One fundamental difference between ElasticSearch and Solr

mumrah · on Jan 22, 2013

This seems to be comparing ElasticSearch to Solr 3.x which is disingenuous. Solr 4.0 has been released for months now and includes many new features around distributed search and indexing.

Just to point out a few corrections: * Solr does have a transaction log. When using soft commits, the tx log is used to recover any volatile writes in the event of a crash * Solr replicates in a similar manner to ES. It no longer does full-index replication as indicated by the article. A write comes in and is routed to the shard leader and replicas. * Solr too has "High Availability built-in" with automatic failover of shards

One fundamental difference the article does not address is the robustness of Solr's cluster management. Solr uses ZooKeeper under the hood which implements the Paxos algorithm to avoid issues like "split-brain syndrome". ElasticSearch has implemented its own distributed coordination and is susceptible to such issues.

Xylakant · on Jan 22, 2013

> ElasticSearch has implemented its own distributed coordination and is susceptible to such issues.

Only if configured wrong: setting discovery.zen.minimum_master_nodes to N/2 + 1 where N is the number of master nodes in the cluster prevents split-brain. Nodes that don't see enough master nodes will go into a catatonic state and won't accept writes, effectively preventing a split-brain syndrome.

teraflop · on Jan 22, 2013

That's only sufficient if your network is perfectly reliable. Otherwise, you can still get split-brain in situations like this:

https://github.com/elasticsearch/elasticsearch/issues/2488

This particular bug is probably fixable, but reaching consensus on a set of master nodes in the general case, without race conditions, is quite hard.

Argorak · on Jan 22, 2013

ElasticSearch just handles split-brain differently, by shutting down nodes that are cut off the cluster and marking them as such.
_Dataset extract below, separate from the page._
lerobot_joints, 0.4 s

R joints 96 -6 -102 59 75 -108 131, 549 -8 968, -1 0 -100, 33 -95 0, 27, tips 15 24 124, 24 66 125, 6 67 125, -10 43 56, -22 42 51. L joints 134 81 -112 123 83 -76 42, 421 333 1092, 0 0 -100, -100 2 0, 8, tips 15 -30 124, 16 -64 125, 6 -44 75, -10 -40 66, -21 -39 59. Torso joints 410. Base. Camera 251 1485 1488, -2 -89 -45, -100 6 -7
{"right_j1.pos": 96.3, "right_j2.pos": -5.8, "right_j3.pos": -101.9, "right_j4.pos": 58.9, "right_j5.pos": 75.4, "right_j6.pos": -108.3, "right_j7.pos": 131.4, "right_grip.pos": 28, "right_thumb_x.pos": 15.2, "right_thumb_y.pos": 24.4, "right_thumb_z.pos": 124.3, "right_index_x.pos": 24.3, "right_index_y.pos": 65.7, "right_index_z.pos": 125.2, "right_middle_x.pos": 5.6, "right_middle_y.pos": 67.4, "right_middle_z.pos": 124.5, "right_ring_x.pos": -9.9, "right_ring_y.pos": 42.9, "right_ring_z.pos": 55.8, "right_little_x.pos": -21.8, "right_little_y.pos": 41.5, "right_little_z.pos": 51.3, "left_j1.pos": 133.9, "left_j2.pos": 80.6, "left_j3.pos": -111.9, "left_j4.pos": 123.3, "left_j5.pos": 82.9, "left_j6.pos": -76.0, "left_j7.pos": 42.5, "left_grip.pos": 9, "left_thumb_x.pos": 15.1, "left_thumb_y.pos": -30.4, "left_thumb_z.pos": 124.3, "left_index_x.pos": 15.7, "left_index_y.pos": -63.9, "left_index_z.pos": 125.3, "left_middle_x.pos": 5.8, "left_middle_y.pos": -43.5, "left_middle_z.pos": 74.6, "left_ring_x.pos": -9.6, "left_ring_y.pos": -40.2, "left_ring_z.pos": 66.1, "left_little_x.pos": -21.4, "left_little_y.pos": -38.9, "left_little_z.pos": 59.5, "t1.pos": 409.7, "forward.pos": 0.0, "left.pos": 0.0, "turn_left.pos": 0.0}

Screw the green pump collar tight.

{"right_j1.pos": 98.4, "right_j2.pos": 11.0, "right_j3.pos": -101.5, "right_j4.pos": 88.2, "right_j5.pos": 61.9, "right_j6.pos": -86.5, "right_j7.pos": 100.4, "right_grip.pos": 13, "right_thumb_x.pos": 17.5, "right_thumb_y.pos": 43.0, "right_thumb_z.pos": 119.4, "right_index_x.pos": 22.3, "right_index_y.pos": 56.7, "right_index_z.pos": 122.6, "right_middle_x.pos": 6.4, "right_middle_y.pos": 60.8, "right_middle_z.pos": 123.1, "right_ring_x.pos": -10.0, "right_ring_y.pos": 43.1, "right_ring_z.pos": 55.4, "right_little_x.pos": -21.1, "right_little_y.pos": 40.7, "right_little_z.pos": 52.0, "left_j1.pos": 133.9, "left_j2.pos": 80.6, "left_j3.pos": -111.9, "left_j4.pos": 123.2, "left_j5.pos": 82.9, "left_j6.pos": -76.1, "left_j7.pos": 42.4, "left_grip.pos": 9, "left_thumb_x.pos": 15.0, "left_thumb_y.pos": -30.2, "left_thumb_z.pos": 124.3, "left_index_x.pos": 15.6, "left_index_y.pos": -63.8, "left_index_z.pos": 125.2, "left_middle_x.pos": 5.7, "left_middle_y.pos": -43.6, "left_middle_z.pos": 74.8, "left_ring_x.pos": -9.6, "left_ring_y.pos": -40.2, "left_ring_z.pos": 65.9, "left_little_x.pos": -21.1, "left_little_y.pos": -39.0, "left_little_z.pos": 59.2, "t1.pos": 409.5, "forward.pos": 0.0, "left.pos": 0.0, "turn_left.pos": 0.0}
The problem is present in the _default_ configuration for more than 2 nodes, but ES is very well tunable to your specific cluster layout (which you should do anyways).

redbad · on Jan 22, 2013

    > Solr uses ZooKeeper under the hood which implements the
    > Paxos algorithm

ZooKeeper does not implement Paxos.

mumrah · on Jan 22, 2013

You are correct. It is not an implementation of Paxos, but a Paxos-inspired protocol. http://wiki.apache.org/hadoop/ZooKeeper/PaxosRun

alexdong · on Jan 22, 2013

@mumrah thank you for the correction. you were right. I apologize for missing important points like the two things you mentioned.

steeve · on Jan 22, 2013

There is a ZooKeeper plugin for ElasticSearch: https://github.com/sonian/elasticsearch-zookeeper

fnl · on Jan 22, 2013

Alex provides summary about the main difference of ES vs. Solr, ie., the distributed, dynamic indexes vs. fast static index search speeds. Here is an somewhat older article highlighting this difference in numbers (search time) and explaining why percolation matters (and what it is) for ES (and not so much for Solr), although from about two years ago:

http://blog.socialcast.com/realtime-search-solr-vs-elasticse...

It should probably be pointed out that this comparison is slightly unfair as of Solr 4, however, and needs to be re-compared against a SolrCloud... But given SC relies on ZooKeeper, this is not nearly as easy a setup as EC.

LiveTheDream · on Jan 22, 2013

Alex mentions that blog post in his second sentence, and suggests that it was a poor comparison because of bad configuration for both Solr (calling commit too often) and for ElasticSearch (using 5 shard index setting). Granted, the point of this comparison was to be against the default settings for each.